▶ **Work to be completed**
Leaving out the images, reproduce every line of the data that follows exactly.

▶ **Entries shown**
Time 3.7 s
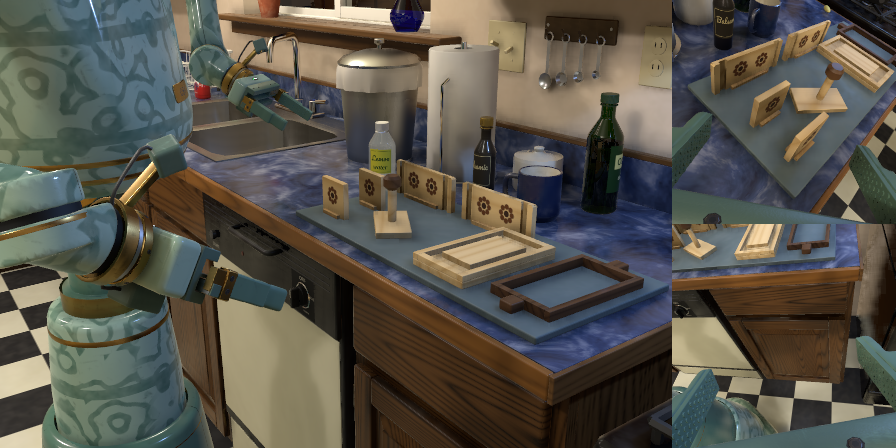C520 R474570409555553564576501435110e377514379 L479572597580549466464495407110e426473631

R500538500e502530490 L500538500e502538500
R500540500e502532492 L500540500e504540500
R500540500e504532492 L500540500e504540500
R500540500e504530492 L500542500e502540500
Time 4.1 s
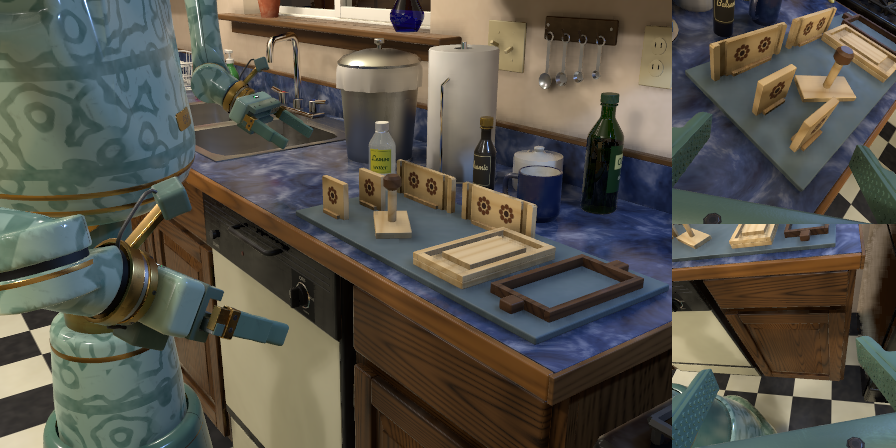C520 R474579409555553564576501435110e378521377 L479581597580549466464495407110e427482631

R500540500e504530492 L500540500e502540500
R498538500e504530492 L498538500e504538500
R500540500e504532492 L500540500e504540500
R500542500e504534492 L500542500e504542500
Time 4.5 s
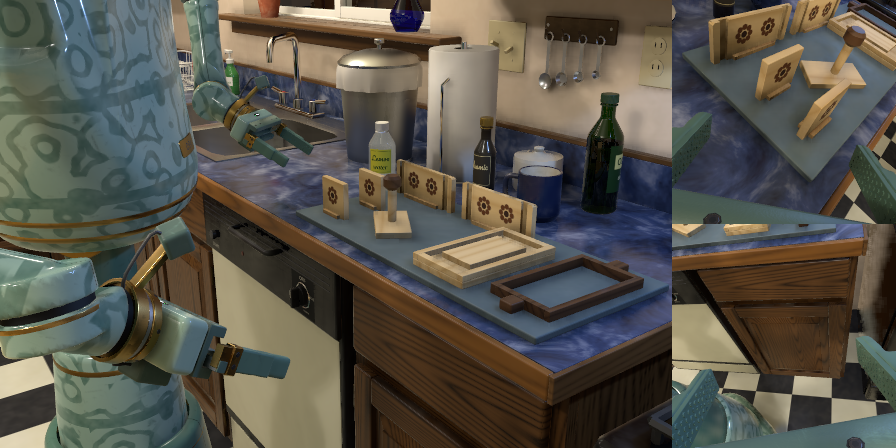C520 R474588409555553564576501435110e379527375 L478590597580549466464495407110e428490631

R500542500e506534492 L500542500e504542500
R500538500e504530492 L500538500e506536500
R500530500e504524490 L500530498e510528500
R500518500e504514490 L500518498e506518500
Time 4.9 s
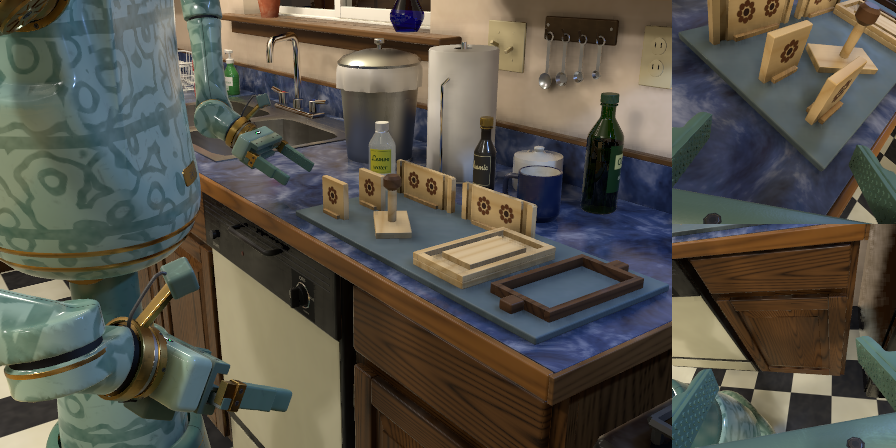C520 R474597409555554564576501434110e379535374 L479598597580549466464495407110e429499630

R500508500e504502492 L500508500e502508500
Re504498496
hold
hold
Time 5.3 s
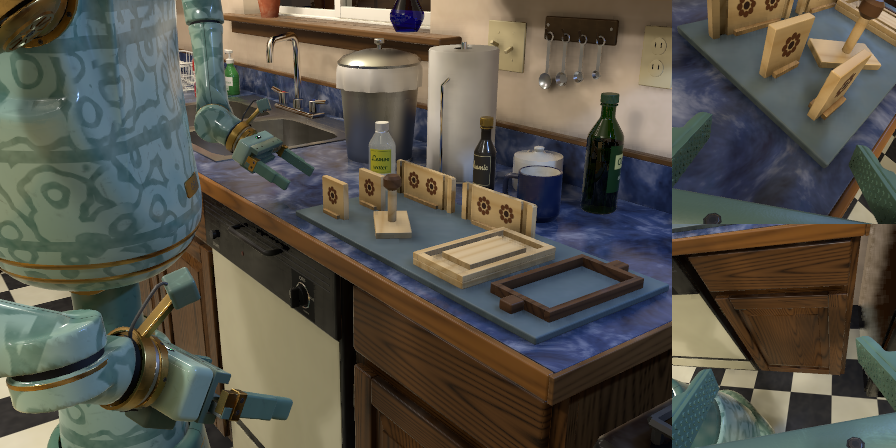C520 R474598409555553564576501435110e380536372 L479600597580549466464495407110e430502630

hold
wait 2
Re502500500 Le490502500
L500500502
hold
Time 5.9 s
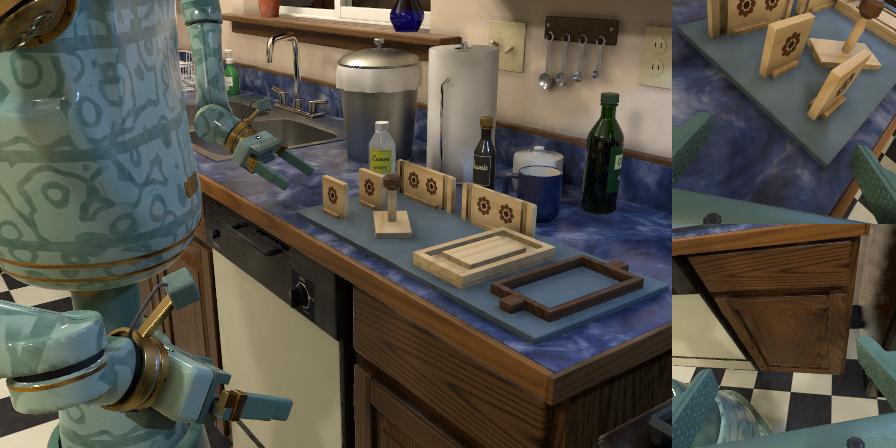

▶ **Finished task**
Time 3.7 s
C520 R474570409555553564576501435110e377514379 L479572597580549466464495407110e426473631

R500538500e502530490 L500538500e502538500
R500540500e502532492 L500540500e504540500
R500540500e504532492 L500540500e504540500
R500540500e504530492 L500542500e502540500
Time 4.1 s
C520 R474579409555553564576501435110e378521377 L479581597580549466464495407110e427482631

R500540500e504530492 L500540500e502540500
R498538500e504530492 L498538500e504538500
R500540500e504532492 L500540500e504540500
R500542500e504534492 L500542500e504542500
Time 4.5 s
C520 R474588409555553564576501435110e379527375 L478590597580549466464495407110e428490631

R500542500e506534492 L500542500e504542500
R500538500e504530492 L500538500e506536500
R500530500e504524490 L500530498e510528500
R500518500e504514490 L500518498e506518500
Time 4.9 s
C520 R474597409555554564576501434110e379535374 L479598597580549466464495407110e429499630

R500508500e504502492 L500508500e502508500
Re504498496
hold
hold
Time 5.3 s
C520 R474598409555553564576501435110e380536372 L479600597580549466464495407110e430502630

hold
wait 2
Re502500500 Le490502500
L500500502
hold
Time 5.9 s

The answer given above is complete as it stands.